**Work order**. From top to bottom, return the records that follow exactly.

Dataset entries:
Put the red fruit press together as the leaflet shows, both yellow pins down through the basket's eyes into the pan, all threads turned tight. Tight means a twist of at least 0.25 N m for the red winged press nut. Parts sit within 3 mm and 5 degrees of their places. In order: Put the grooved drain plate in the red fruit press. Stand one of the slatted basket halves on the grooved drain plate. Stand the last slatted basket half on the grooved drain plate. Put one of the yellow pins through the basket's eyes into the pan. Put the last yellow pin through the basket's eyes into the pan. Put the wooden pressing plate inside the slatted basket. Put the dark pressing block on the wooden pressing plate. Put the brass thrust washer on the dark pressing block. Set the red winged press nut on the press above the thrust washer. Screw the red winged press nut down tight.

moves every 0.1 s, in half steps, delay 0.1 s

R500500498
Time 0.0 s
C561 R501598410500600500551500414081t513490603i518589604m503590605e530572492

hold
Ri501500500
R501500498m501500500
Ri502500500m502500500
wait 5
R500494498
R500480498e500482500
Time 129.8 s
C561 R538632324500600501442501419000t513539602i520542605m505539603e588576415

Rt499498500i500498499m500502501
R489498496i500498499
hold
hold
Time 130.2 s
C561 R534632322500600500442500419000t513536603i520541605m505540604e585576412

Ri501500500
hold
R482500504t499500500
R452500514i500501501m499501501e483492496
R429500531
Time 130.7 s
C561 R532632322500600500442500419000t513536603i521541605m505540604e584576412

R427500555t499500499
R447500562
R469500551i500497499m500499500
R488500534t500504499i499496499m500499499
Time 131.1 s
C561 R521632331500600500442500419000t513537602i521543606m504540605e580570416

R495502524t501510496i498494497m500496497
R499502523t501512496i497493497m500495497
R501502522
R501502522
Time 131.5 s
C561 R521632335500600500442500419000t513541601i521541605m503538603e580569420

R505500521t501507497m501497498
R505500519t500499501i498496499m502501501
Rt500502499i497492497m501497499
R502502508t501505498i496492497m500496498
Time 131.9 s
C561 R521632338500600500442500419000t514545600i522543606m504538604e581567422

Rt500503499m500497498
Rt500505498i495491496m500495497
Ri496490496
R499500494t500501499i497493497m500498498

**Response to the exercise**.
Put the red fruit press together as the leaflet shows, both yellow pins down through the basket's eyes into the pan, all threads turned tight. Tight means a twist of at least 0.25 N m for the red winged press nut. Parts sit within 3 mm and 5 degrees of their places. In order: Put the grooved drain plate in the red fruit press. Stand one of the slatted basket halves on the grooved drain plate. Stand the last slatted basket half on the grooved drain plate. Put one of the yellow pins through the basket's eyes into the pan. Put the last yellow pin through the basket's eyes into the pan. Put the wooden pressing plate inside the slatted basket. Put the dark pressing block on the wooden pressing plate. Put the brass thrust washer on the dark pressing block. Set the red winged press nut on the press above the thrust washer. Screw the red winged press nut down tight.

moves every 0.1 s, in half steps, delay 0.1 s

R500500498
Time 0.0 s
C561 R501598410500600500551500414081t513490603i518589604m503590605e530572492

hold
Ri501500500
R501500498m501500500
Ri502500500m502500500
wait 5
R500494498
R500480498e500482500
Time 129.8 s
C561 R538632324500600501442501419000t513539602i520542605m505539603e588576415

Rt499498500i500498499m500502501
R489498496i500498499
hold
hold
Time 130.2 s
C561 R534632322500600500442500419000t513536603i520541605m505540604e585576412

Ri501500500
hold
R482500504t499500500
R452500514i500501501m499501501e483492496
R429500531
Time 130.7 s
C561 R532632322500600500442500419000t513536603i521541605m505540604e584576412

R427500555t499500499
R447500562
R469500551i500497499m500499500
R488500534t500504499i499496499m500499499
Time 131.1 s
C561 R521632331500600500442500419000t513537602i521543606m504540605e580570416

R495502524t501510496i498494497m500496497
R499502523t501512496i497493497m500495497
R501502522
R501502522
Time 131.5 s
C561 R521632335500600500442500419000t513541601i521541605m503538603e580569420

R505500521t501507497m501497498
R505500519t500499501i498496499m502501501
Rt500502499i497492497m501497499
R502502508t501505498i496492497m500496498
Time 131.9 s
C561 R521632338500600500442500419000t514545600i522543606m504538604e581567422

Rt500503499m500497498
Rt500505498i495491496m500495497
Ri496490496
R499500494t500501499i497493497m500498498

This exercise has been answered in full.